Через несколько часов мы катили по шоссе в том самом «вольво», который нашел для нас отец Боба. Колеса! Свобода! Я была рада за Боба. Почти до самого мыса мы ехали практически молча. Мотель оказался паршивым сараем, но в нашем номере были большая кровать и древний кондиционер, который грохотал всю ночь, но все же поддерживал прохладу. Покрасочные работы занимали три часа в день, так что мы старались вставать пораньше, чтобы успеть закончить к полудню, после чего отправлялись на пляж, где и проводили остаток дня. Я обнаружила, что близость моря действует успокаивающе. Мало-помалу я свыклась с тем, что происшедшее – реальность. Острое ощущение беды слегка притупилось. Но чувство потери было огромным. Потом пришло осознание: это уже второй близкий мне человек, решивший добровольно уйти из жизни. Да, смерть Хэнкока заставила меня наконец взглянуть в лицо суровой правде: Карли больше никогда не вернется в мою жизнь. И так же, как тогда, я снова постоянно задавала себе вопрос: почему я не смогла его спасти? Боб был прав: самоубийство – это наказание для тех, кто остался жить. А потому смерть Хэнкока казалась не только ужасным предательством, но и горем, которое теперь нависало надо мной. С Бобом я все это обсуждала лишь в дозированных количествах, потому что не хотела дать ему почувствовать, насколько я была привязана к Хэнкоку. Впрочем, как я вскоре обнаружила, Боб это понял давным-давно.

– Горевать – это нормально, – сказал он мне однажды вечером, когда мы сидели в закусочной на пляже и ели жареных моллюсков, запивая их пивом «Хейнекен». – Хэнкок очень много для тебя значил. Он был важным человеком в твоей жизни.

– Что ты этим хочешь сказать?

– Что меня не обижает, что ты так расстроена.

– Прости, прости.

– Не нужно извиняться.

– Нужно… я чувствую себя виноватой.

– Почему?

– Потому что я должна была бы заметить.

– Что заметить?

– Что профессор Хэнкок собирается покончить с собой.

– Ты была его студенткой, а не психотерапевтом.

– Не было у него психотерапевта.

– Ты точно знаешь?

– Просто предполагаю. Если бы у него был психотерапевт, Хэнкок сейчас был бы жив.
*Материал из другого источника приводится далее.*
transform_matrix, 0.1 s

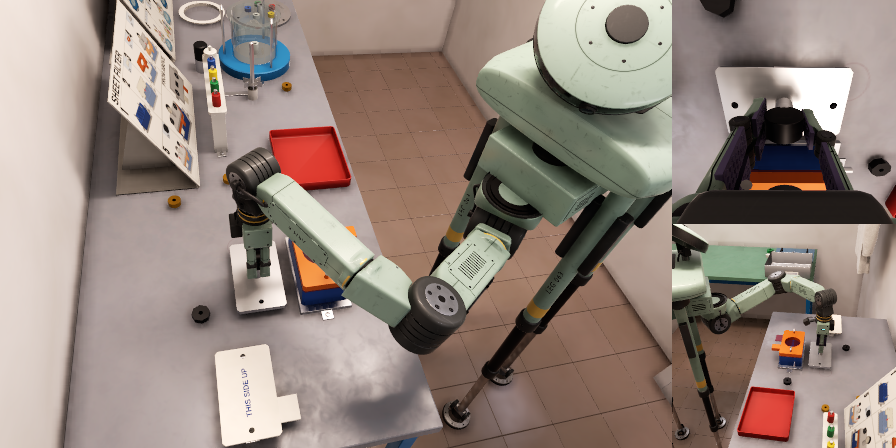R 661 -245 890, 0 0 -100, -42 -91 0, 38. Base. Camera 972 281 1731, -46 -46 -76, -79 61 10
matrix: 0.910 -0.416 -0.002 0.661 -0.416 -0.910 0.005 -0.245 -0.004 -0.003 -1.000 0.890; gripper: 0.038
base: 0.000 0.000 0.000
– Или не был. Множество самоубийц обращается к психиатрам или принимает всякие прописанные им милтауны и дарвоны[49], на которые врачи подсадили мою мать… и посмотри, к чему это привело.

Мне вдруг стало ужасно скверно – я только сейчас вспомнила, что Боб почти всю жизнь имел дело с человеком на грани безумия. А еще мне пришло в голову, что огрызаюсь я не просто так, а потому, что мое восхищение профессором балансировало на грани влюбленности – и Боб, явно это понимая, поступает очень благородно, ни слова об этом не сказав.

– Не думай, я с ним не спала, – выпалила я неожиданно для самой себя. – Я не настолько сошла с ума, знаешь ли.

Опустив голову, я заплакала.

Боб взял меня за руку:

– Ты вообще не сошла с ума. Я вовсе не думал, что у вас с Хэнкоком до этого дошло… наоборот, я думал, что такой порядочный джентльмен из Гарварда никогда не переступил бы черту, тем более с любимой ученицей, которую он явно уважал.

– Я не достойна уважения.

– Позволю себе не согласиться. И Хэнкок не согласился бы.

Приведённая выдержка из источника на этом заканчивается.